I could scarcely stand. I could scarcely keep silent; and yet I durst not, for something that choked the voice in my throat, suggest my father’s name boldly to his recollection. I hurried away and threw myself on a chair in my own room. All was silent there; but with just a door between us Lizzie was playing with my boy; and his crows of infant delight, and her soft but homely voice, seemed to break in upon the solitude I wanted. I rose from that retreat, and went down to our little drawing room. There it was Domenico’s voice, round and full, singing, whistling, talking, all in a breath. Nowhere could I get quiet enough to think over the extraordinary information I had just received. Or, rather, indeed it was not either Lizzie’s voice, or Domenico’s, but the agitation and tumult in my own mind; the beating of my heart, and the stir and restlessness that rose in me, that prevented me from thinking. Could it be possible that my father’s languid prophecy, which Aunt Connor reported so lightly, had truth in it after all? The idea excited me beyond the power of thinking. I went out and came in. I took up various kinds of work and threw them down again; I could do nothing till Harry came in, and I had told him. Then I fancied there might possibly seem some sense and coherence in the news. If this were to come true, then what prospects might be dawning upon us! In this sudden illumination my past dread returned to me, as a fear which has been forgotten for a time always does. The war! if Harry’s wife turned out a great heiress, must not Harry himself cease to be a soldier and enter into his fortune? Ah me! but he would not; he would not if I should ask him on my knees; not, at least, till he had taken his chance of getting killed like all the rest.

This threw me back, with scarcely a moment’s interval, into the full tide of those thoughts which had tortured me before we came to Chester. I got up from my chair and began to walk about the room in the restlessness of great sudden apprehension and terror. All my trouble came back. My fears had but been asleep, the real circumstances were unchanged; even to-day, this very day, Harry might be ordered to the war.

He saw my nervous, troubled look in a moment when he came in; he was struck by it at once. “You look as you once looked in Edinburgh, Milly,” he said, coming up to me; “what is the matter? Something has happened while I have been away?”

“Harry,” cried I, with a little excitement, suddenly remembering that I had news to tell him. “I have found the Park and the Sarah; I have found the estate I am heiress to; I have found out something far more important than that old red-brick house; and, do you know, hearing of this brought everything to my mind directly, all my terrors and troubles. Never mind, I’ll tell you what I heard in the first place. It was from my poor gentleman upstairs.”

Harry, who had heard me with great interest up to this point, suddenly shrugged up his shoulders, and put his lips together with that disdainful provoking whew! with which men think they can always put one down.

“Oh, indeed, you need not be scornful!” said I; “he writes papers for a lawyer, and had a very good way of knowing. He says Mr. Cresswell had an advertisement all ready to be put into the Times some months ago, for one Mortimer, whose name reminded him of a spinning-jenny. But it never was sent to the paper, because Miss Cresswell went out to the Park, and it was thought the ladies would make her their heiress; but it was supposed there was some flaw in their title, and that this Mortimer would be the true heir.”

“The Park, and the ladies, and Miss Cresswell, and it was supposed?

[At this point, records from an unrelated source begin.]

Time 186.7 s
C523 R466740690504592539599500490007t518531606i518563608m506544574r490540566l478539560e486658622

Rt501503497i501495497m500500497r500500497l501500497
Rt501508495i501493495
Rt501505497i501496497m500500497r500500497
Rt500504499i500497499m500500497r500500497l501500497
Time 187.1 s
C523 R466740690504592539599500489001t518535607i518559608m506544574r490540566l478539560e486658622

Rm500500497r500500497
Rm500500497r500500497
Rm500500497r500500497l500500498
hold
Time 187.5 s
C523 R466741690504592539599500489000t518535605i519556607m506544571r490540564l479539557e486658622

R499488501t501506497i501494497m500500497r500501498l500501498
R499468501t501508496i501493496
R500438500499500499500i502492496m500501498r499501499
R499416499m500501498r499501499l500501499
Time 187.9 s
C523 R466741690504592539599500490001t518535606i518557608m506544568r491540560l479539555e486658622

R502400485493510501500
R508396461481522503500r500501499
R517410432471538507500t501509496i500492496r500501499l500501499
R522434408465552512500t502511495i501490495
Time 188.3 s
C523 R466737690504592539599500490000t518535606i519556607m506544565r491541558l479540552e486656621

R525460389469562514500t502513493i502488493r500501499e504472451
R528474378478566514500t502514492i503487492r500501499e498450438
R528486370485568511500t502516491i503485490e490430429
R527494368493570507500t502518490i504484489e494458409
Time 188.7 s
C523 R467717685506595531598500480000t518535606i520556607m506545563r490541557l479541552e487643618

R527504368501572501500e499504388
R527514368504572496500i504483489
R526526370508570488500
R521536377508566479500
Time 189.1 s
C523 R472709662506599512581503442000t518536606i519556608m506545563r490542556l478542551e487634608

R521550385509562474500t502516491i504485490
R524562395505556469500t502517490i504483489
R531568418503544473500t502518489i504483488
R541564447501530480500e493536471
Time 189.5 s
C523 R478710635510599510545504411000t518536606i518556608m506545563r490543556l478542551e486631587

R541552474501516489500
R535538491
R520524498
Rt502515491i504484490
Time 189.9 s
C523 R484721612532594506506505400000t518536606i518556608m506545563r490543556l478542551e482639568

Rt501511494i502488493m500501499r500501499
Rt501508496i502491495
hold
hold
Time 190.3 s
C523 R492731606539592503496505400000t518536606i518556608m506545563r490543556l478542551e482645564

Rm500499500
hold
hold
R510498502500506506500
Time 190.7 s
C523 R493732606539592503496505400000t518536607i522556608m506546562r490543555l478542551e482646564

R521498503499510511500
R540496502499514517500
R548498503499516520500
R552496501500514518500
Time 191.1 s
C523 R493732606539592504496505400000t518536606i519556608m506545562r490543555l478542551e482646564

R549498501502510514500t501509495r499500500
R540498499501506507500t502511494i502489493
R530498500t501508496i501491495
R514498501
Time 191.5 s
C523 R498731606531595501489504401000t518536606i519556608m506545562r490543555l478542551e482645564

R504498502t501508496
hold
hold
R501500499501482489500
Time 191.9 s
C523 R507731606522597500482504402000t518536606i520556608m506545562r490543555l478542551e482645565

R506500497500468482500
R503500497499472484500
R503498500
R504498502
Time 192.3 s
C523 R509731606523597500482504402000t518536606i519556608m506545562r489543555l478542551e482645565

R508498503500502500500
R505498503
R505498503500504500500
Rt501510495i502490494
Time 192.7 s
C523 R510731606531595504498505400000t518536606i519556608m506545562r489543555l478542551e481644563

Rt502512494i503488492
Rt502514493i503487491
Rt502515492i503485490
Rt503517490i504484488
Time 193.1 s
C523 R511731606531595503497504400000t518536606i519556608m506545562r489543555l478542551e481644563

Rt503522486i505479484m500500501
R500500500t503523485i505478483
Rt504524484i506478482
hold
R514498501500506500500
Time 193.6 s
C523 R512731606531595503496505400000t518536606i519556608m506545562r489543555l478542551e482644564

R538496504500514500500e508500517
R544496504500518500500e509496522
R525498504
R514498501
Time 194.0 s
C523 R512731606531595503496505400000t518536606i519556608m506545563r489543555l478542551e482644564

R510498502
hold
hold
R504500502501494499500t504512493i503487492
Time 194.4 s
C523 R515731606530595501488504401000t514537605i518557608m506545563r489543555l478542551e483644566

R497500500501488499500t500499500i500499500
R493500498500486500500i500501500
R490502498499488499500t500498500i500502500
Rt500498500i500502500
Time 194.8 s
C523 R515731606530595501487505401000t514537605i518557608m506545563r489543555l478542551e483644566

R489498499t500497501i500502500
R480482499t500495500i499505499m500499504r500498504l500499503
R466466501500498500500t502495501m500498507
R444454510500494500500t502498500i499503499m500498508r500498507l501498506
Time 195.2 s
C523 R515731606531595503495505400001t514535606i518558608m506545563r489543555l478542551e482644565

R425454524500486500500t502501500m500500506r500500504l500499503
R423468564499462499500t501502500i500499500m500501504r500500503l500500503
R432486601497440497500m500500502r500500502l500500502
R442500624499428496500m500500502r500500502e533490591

By Jove, Milly!” cried Harry, with great vehemence, “do you see how important this is?—have you no better grounds than it was thought, and, it was supposed?”

“You are unreasonable, Harry; I only heard what he had to say; and, besides, it might not be my father, nor the same people at all. He could not tell me, I only heard what he had to say.”

But this explanation did not satisfy Harry; he became as excited as I had been, but in a different way. He snatched up his hat, and would have gone at once, on the impulse of the moment, to see Mr. Cresswell, had not I detained him. The news had the same influence on Harry that it had on me. It woke us both out of that happy quiescence into which we had fallen when we came here. We were no longer dwelling at peace, safe in each other’s society; once more we were thrown into all the agitation that belonged to our condition and prospects.

Harry was a soldier, ready to be sent off any day to the camp and the trenches, gravely anxious about a home and shelter for his wife and child; I, a soldier’s wife, ready at any moment to have the light of my eyes torn from me, and my life cut in twain. After the first hurried burst of consultation, we were both silent, thinking on these things. Certainly it was better that we should have been aroused. The reality coming at once, all unapprehended and unthought of, would otherwise have been an intolerable blow. Now there was little fear that we could forget again.